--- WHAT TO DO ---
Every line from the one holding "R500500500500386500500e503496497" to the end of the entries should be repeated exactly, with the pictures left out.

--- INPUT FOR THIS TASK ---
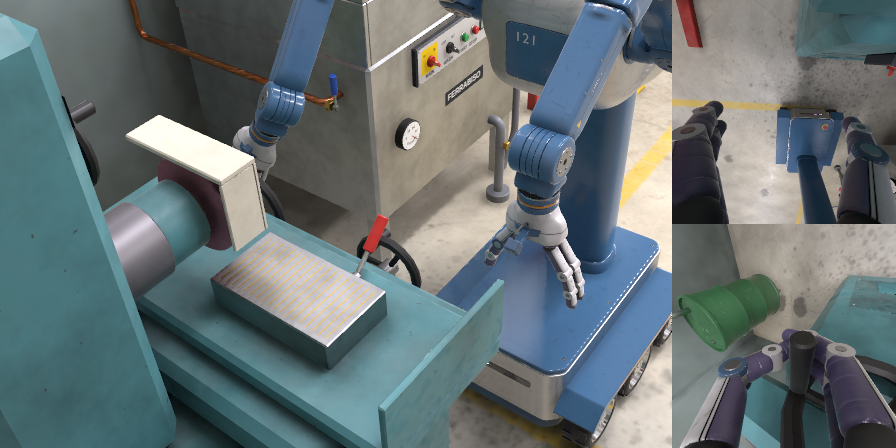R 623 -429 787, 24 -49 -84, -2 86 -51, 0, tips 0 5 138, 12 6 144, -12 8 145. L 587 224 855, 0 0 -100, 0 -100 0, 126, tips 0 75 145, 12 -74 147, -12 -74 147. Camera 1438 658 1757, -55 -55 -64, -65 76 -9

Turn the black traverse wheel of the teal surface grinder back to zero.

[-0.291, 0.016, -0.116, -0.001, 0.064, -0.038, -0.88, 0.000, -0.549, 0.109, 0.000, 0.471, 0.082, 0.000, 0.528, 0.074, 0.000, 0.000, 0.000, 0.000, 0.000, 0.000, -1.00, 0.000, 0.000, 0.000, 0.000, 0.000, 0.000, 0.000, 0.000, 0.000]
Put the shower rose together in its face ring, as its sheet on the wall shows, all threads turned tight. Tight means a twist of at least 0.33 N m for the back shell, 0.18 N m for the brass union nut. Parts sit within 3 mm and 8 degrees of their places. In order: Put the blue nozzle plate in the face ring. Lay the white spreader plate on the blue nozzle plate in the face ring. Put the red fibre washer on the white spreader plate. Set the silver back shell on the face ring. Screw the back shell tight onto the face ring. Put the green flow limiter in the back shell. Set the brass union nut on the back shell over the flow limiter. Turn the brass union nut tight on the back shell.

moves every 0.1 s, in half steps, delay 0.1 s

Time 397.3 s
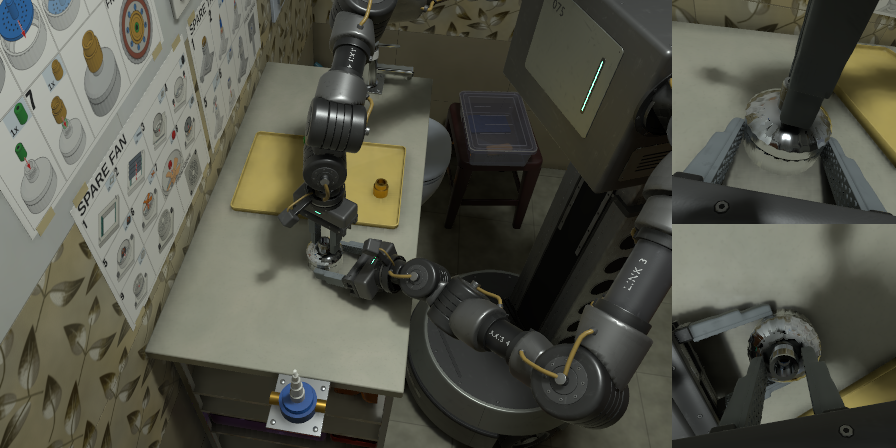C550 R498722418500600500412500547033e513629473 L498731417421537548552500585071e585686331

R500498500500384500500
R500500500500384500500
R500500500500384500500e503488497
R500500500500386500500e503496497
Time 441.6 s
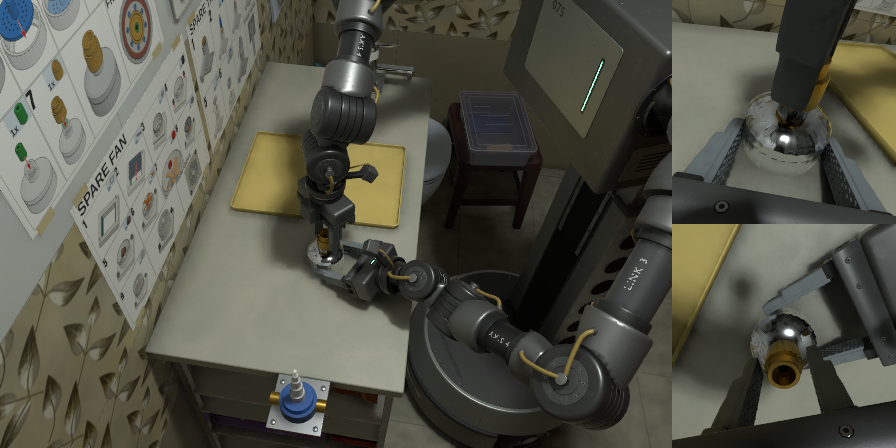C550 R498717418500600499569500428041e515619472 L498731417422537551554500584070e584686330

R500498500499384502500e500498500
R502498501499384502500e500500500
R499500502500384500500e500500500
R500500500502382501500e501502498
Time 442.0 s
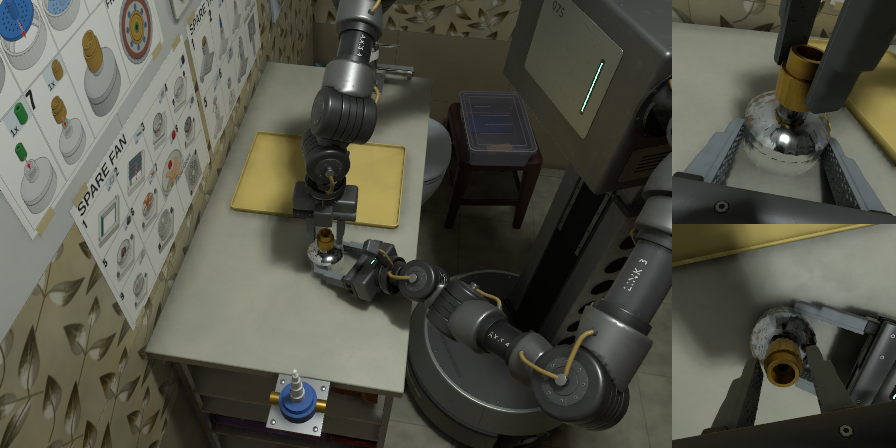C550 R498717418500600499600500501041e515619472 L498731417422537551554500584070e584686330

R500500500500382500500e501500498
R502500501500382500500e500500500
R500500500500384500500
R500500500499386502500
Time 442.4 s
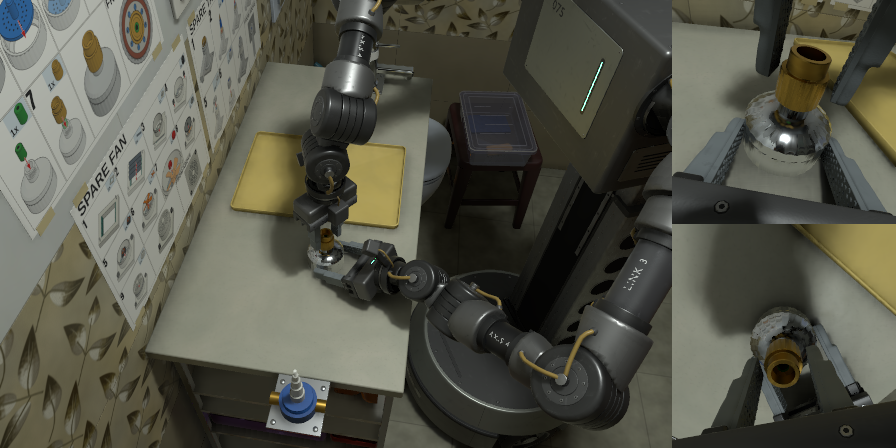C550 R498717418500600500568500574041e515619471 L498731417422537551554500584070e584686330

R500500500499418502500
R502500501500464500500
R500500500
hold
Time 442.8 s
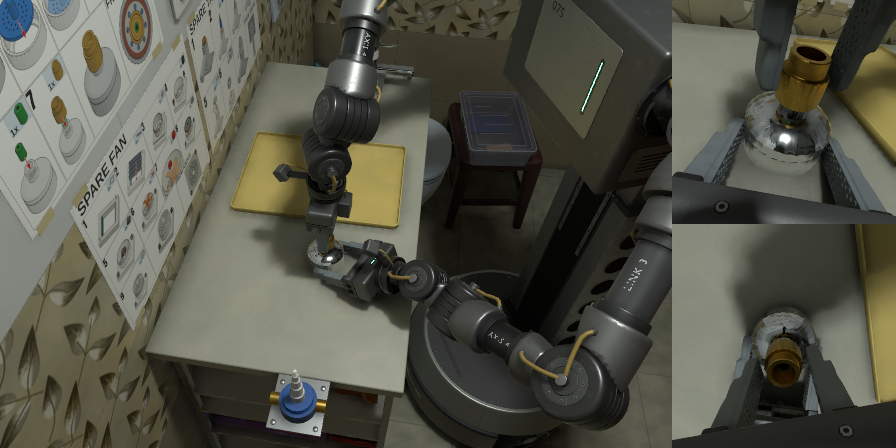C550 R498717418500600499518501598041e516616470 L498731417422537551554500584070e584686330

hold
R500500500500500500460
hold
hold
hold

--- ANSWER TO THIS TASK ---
R500500500500386500500e503496497
Time 441.6 s
C550 R498717418500600499569500428041e515619472 L498731417422537551554500584070e584686330

R500498500499384502500e500498500
R502498501499384502500e500500500
R499500502500384500500e500500500
R500500500502382501500e501502498
Time 442.0 s
C550 R498717418500600499600500501041e515619472 L498731417422537551554500584070e584686330

R500500500500382500500e501500498
R502500501500382500500e500500500
R500500500500384500500
R500500500499386502500
Time 442.4 s
C550 R498717418500600500568500574041e515619471 L498731417422537551554500584070e584686330

R500500500499418502500
R502500501500464500500
R500500500
hold
Time 442.8 s
C550 R498717418500600499518501598041e516616470 L498731417422537551554500584070e584686330

hold
R500500500500500500460
hold
hold
hold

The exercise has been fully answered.